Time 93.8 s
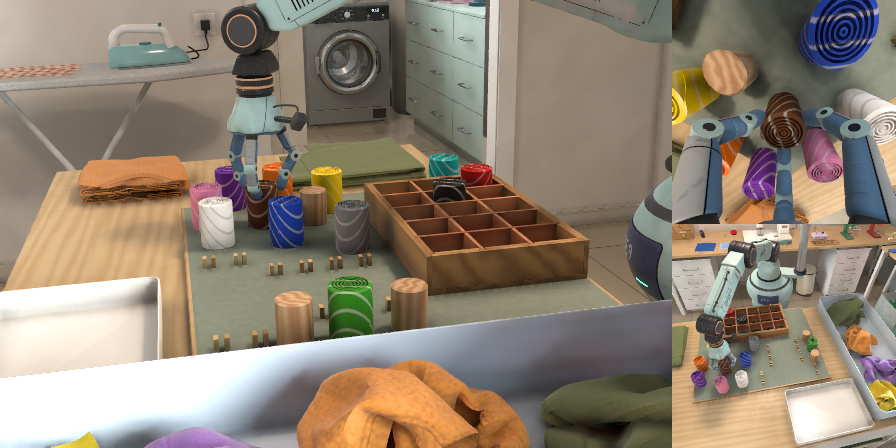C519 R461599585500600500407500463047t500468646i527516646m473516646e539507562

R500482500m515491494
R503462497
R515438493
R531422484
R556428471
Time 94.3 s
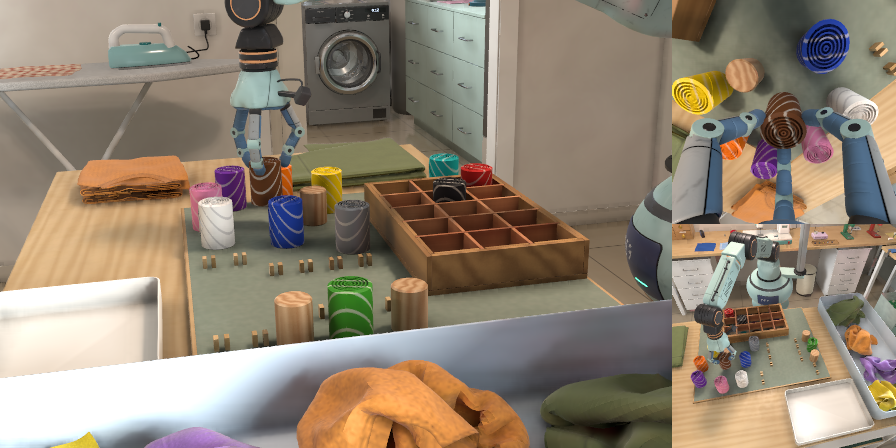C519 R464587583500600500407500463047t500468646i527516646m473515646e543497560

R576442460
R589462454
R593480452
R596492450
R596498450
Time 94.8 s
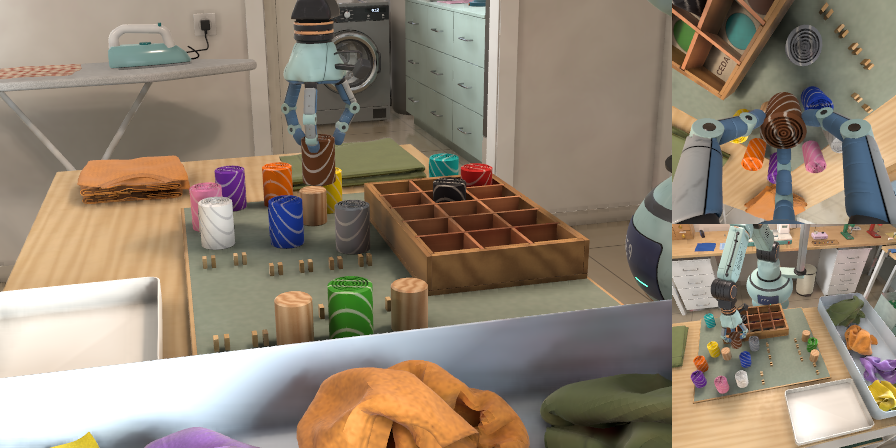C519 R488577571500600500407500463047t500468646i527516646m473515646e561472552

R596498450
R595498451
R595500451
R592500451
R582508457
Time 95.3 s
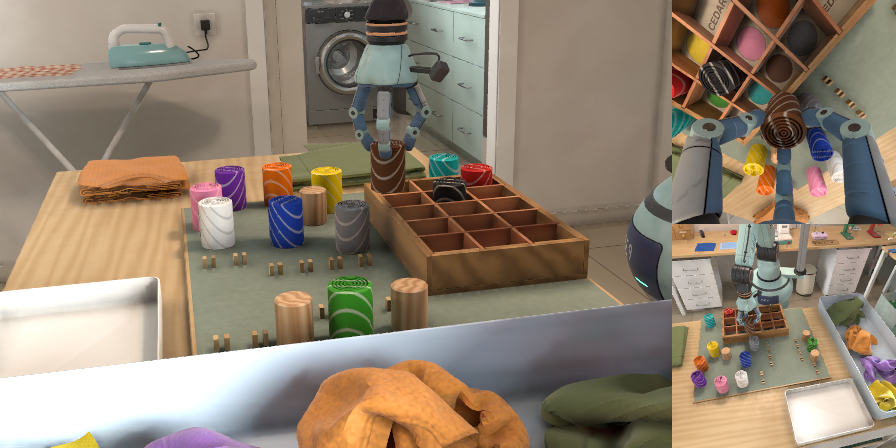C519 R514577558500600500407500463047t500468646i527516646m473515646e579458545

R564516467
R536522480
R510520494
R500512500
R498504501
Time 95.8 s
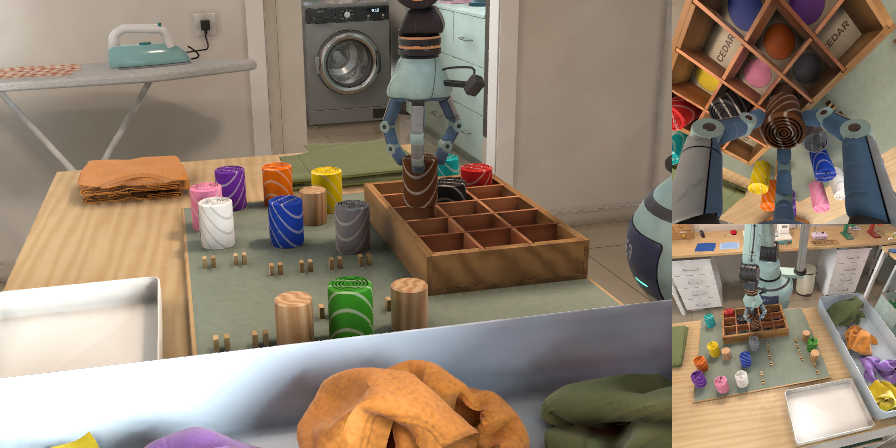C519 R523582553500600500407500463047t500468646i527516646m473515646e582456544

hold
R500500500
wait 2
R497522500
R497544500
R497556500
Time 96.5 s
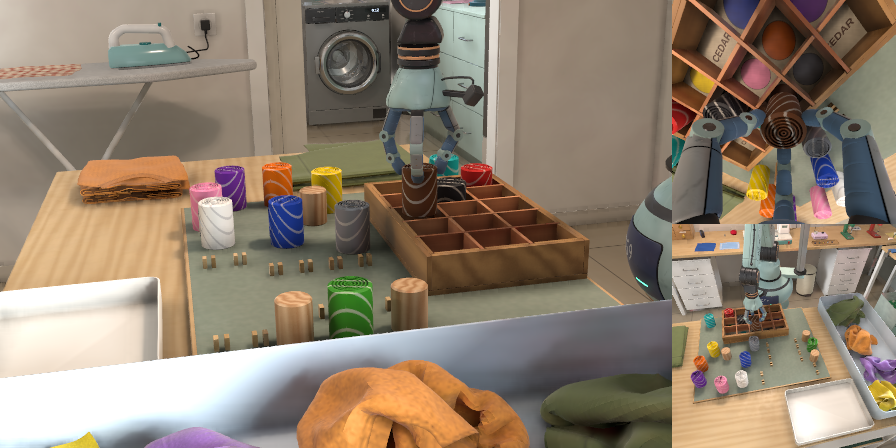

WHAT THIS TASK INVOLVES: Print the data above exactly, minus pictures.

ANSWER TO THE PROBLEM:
Time 93.8 s
C519 R461599585500600500407500463047t500468646i527516646m473516646e539507562

R500482500m515491494
R503462497
R515438493
R531422484
R556428471
Time 94.3 s
C519 R464587583500600500407500463047t500468646i527516646m473515646e543497560

R576442460
R589462454
R593480452
R596492450
R596498450
Time 94.8 s
C519 R488577571500600500407500463047t500468646i527516646m473515646e561472552

R596498450
R595498451
R595500451
R592500451
R582508457
Time 95.3 s
C519 R514577558500600500407500463047t500468646i527516646m473515646e579458545

R564516467
R536522480
R510520494
R500512500
R498504501
Time 95.8 s
C519 R523582553500600500407500463047t500468646i527516646m473515646e582456544

hold
R500500500
wait 2
R497522500
R497544500
R497556500
Time 96.5 s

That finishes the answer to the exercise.